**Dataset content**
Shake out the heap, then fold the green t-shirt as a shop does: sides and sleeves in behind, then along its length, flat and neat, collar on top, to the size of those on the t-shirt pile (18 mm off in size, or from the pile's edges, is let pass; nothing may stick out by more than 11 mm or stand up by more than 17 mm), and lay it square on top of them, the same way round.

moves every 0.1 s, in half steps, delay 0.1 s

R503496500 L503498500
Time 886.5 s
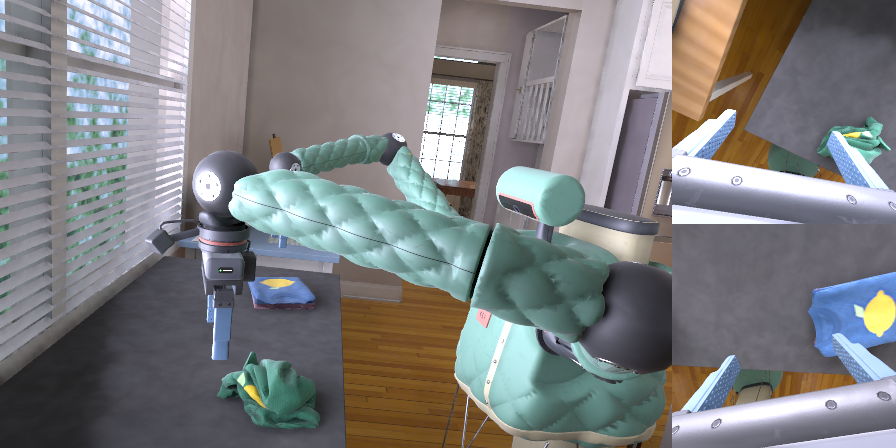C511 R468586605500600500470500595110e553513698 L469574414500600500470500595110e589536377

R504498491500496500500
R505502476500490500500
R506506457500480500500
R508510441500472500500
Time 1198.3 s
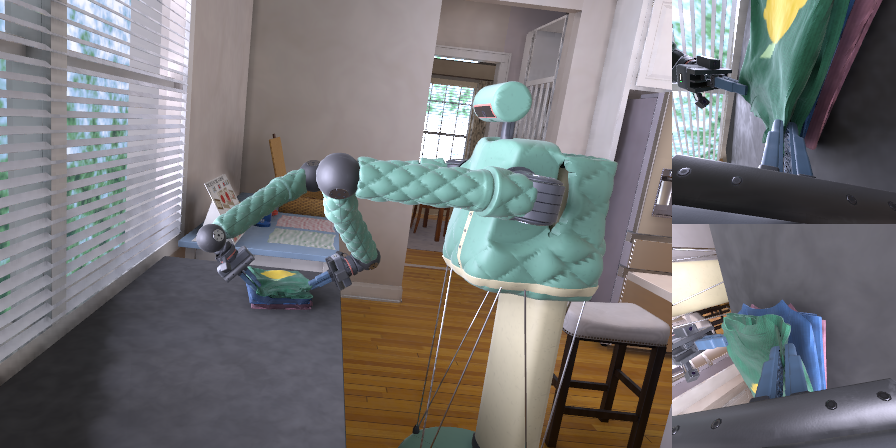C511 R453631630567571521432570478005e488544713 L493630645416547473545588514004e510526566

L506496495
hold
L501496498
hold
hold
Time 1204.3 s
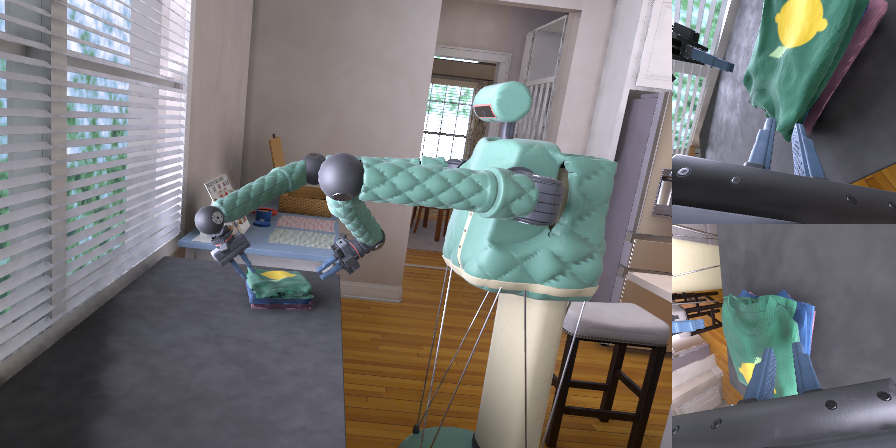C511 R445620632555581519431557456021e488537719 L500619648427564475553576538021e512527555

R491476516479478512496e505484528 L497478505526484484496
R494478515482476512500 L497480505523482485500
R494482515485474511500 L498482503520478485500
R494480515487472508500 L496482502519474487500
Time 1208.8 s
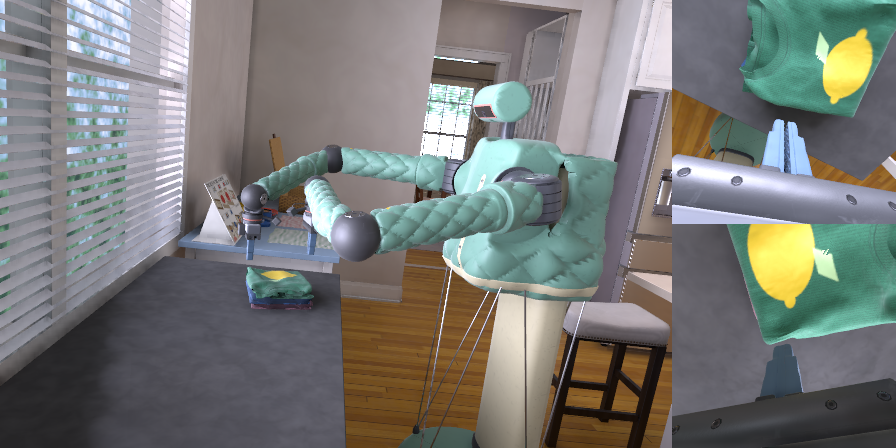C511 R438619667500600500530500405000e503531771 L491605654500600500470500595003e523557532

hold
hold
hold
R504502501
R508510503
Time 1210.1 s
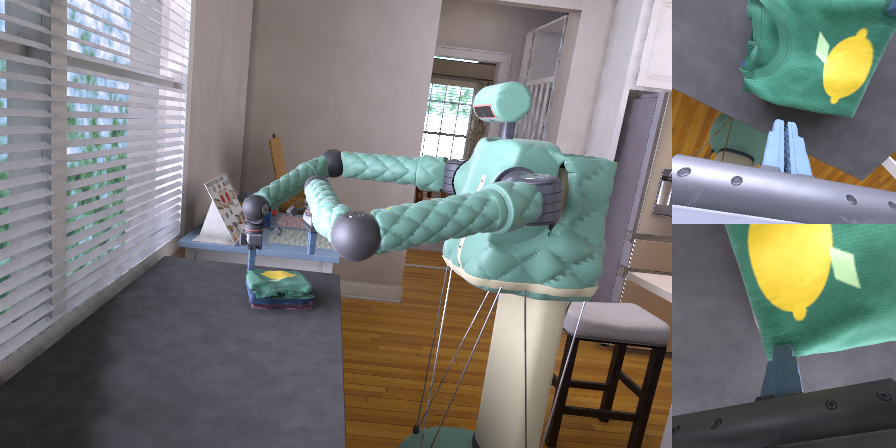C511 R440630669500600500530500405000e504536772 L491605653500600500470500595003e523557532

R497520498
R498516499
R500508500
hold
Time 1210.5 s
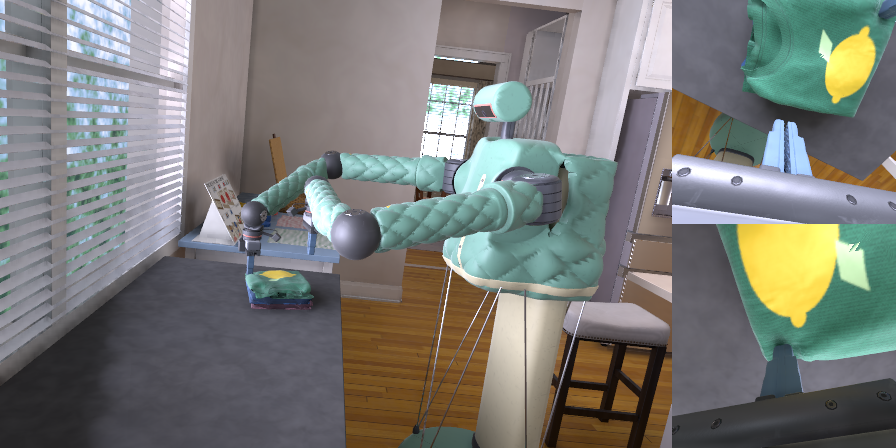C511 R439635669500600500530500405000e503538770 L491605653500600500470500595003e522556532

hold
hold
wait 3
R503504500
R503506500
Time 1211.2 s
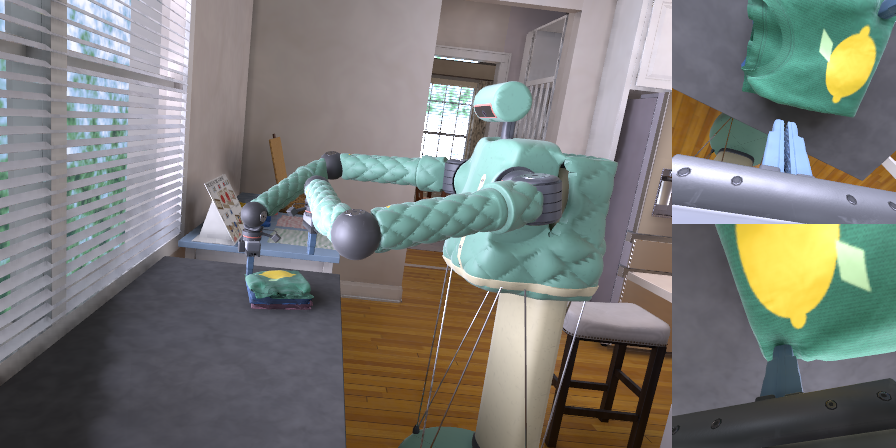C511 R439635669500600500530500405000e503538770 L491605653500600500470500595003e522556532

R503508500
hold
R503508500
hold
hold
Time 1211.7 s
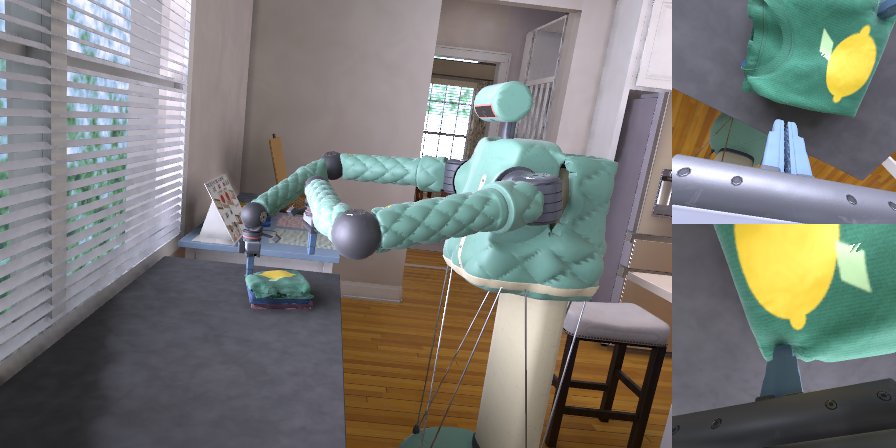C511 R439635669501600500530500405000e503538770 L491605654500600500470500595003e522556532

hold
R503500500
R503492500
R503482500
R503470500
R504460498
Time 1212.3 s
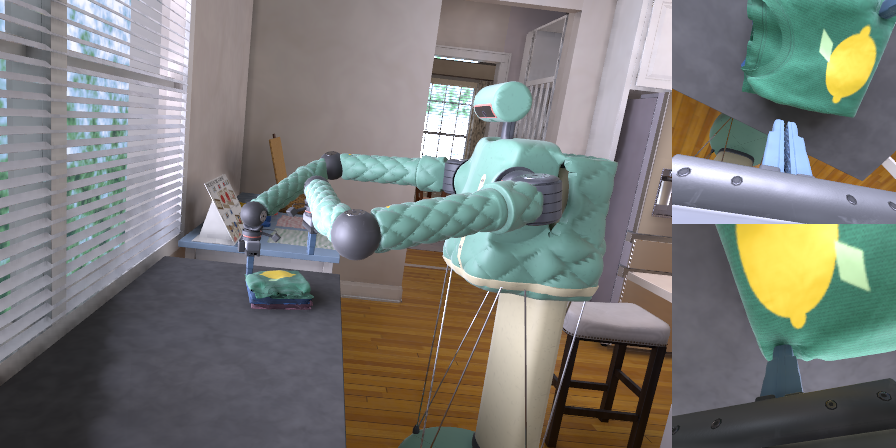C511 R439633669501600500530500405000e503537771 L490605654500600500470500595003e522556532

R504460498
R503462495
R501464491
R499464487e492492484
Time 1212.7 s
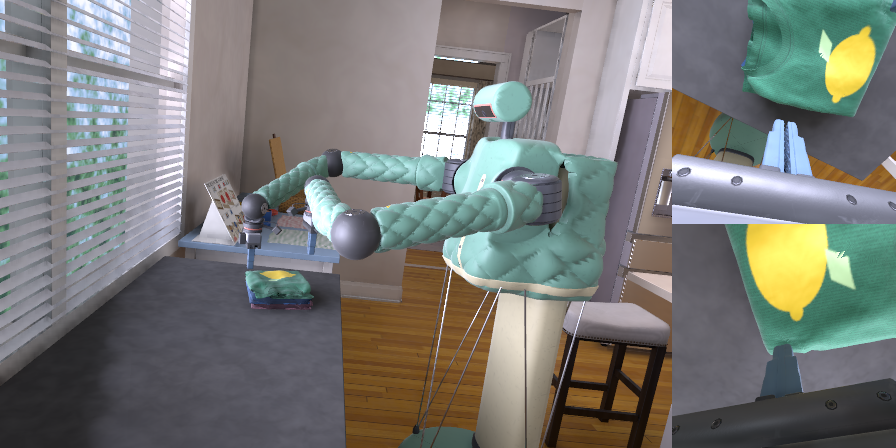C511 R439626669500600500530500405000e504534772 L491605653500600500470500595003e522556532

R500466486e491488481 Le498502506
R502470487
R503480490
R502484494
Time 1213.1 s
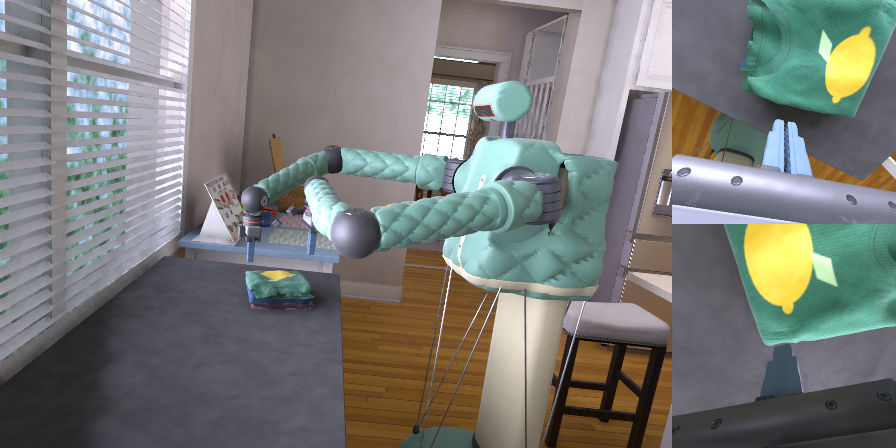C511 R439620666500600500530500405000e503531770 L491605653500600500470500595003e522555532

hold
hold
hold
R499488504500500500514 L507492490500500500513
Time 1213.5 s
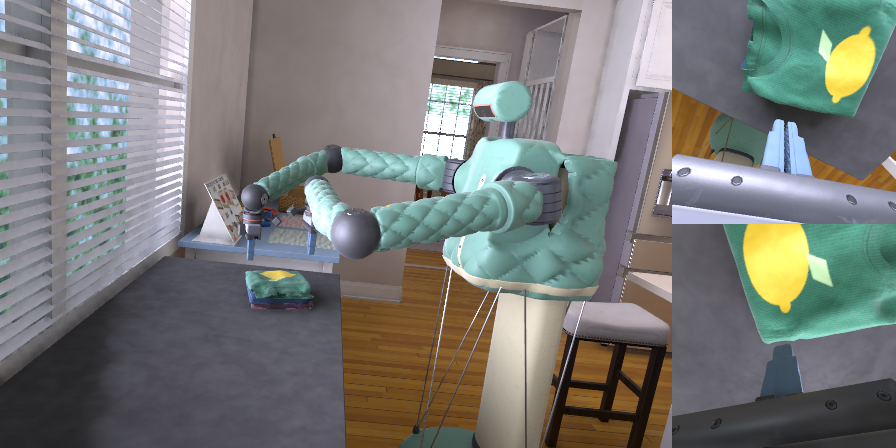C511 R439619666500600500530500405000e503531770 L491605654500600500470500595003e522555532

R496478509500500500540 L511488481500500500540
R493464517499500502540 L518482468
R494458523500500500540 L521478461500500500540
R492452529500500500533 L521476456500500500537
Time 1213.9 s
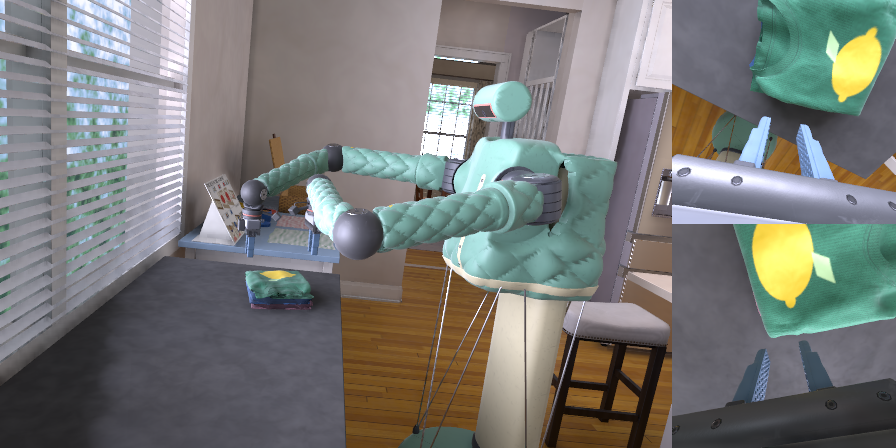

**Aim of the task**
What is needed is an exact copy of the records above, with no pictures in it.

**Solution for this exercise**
Shake out the heap, then fold the green t-shirt as a shop does: sides and sleeves in behind, then along its length, flat and neat, collar on top, to the size of those on the t-shirt pile (18 mm off in size, or from the pile's edges, is let pass; nothing may stick out by more than 11 mm or stand up by more than 17 mm), and lay it square on top of them, the same way round.

moves every 0.1 s, in half steps, delay 0.1 s

R503496500 L503498500
Time 886.5 s
C511 R468586605500600500470500595110e553513698 L469574414500600500470500595110e589536377

R504498491500496500500
R505502476500490500500
R506506457500480500500
R508510441500472500500
Time 1198.3 s
C511 R453631630567571521432570478005e488544713 L493630645416547473545588514004e510526566

L506496495
hold
L501496498
hold
hold
Time 1204.3 s
C511 R445620632555581519431557456021e488537719 L500619648427564475553576538021e512527555

R491476516479478512496e505484528 L497478505526484484496
R494478515482476512500 L497480505523482485500
R494482515485474511500 L498482503520478485500
R494480515487472508500 L496482502519474487500
Time 1208.8 s
C511 R438619667500600500530500405000e503531771 L491605654500600500470500595003e523557532

hold
hold
hold
R504502501
R508510503
Time 1210.1 s
C511 R440630669500600500530500405000e504536772 L491605653500600500470500595003e523557532

R497520498
R498516499
R500508500
hold
Time 1210.5 s
C511 R439635669500600500530500405000e503538770 L491605653500600500470500595003e522556532

hold
hold
wait 3
R503504500
R503506500
Time 1211.2 s
C511 R439635669500600500530500405000e503538770 L491605653500600500470500595003e522556532

R503508500
hold
R503508500
hold
hold
Time 1211.7 s
C511 R439635669501600500530500405000e503538770 L491605654500600500470500595003e522556532

hold
R503500500
R503492500
R503482500
R503470500
R504460498
Time 1212.3 s
C511 R439633669501600500530500405000e503537771 L490605654500600500470500595003e522556532

R504460498
R503462495
R501464491
R499464487e492492484
Time 1212.7 s
C511 R439626669500600500530500405000e504534772 L491605653500600500470500595003e522556532

R500466486e491488481 Le498502506
R502470487
R503480490
R502484494
Time 1213.1 s
C511 R439620666500600500530500405000e503531770 L491605653500600500470500595003e522555532

hold
hold
hold
R499488504500500500514 L507492490500500500513
Time 1213.5 s
C511 R439619666500600500530500405000e503531770 L491605654500600500470500595003e522555532

R496478509500500500540 L511488481500500500540
R493464517499500502540 L518482468
R494458523500500500540 L521478461500500500540
R492452529500500500533 L521476456500500500537
Time 1213.9 s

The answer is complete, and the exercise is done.